ドラッケンミラー氏、株売り・金買いを推奨

Stan Druckenmiller: Bull Market Is Exhausted; Move To Gold

スタン・ドラッケンミラー氏は、自身が、金(ゴールド)強気派で逆に株式は弱気だとしたうえで、金には「運用資金のうち、最も多くを振り向けている」とした。

ドゥーケンス・キャピタル・マネジメントを設立した同氏は、投資家向けのカンファレンスで、手元に保有している株式を売却するように推奨氏、「(株式)強気相場は、力を失っている」とした。

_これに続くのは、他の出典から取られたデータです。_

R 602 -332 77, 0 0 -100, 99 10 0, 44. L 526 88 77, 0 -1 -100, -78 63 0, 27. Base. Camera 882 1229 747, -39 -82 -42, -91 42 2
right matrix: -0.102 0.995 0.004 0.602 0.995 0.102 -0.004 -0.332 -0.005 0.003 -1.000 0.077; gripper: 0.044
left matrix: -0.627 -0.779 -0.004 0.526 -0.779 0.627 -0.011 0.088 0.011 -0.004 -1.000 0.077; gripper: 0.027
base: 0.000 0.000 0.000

その理由の一つとして、米連邦準備制度理事会(FRB、中央銀行に相当)のこれまでの緩和政策が企業各社の「無謀な」投資活動に走らせることにつながったために、株式売りを推奨している。ドラッケンミラー氏は、そもそも、効率を上げるなど生産そのものにつながる研究開発(R&D)への投資をおそろかにし、金融エンジニアリングへの依存度を高めていることが危惧されるとしている。

同氏によれば、非金融業による自社株買い戻しや吸収・合併(M&A)に費やした額は、2012年の1兆2500億ドルから、2015年には2兆ドルに増加している。一方、R&Dや事務所関連の費用は、1兆5500億ドルから1兆8000億ドルの伸びにとどまっている。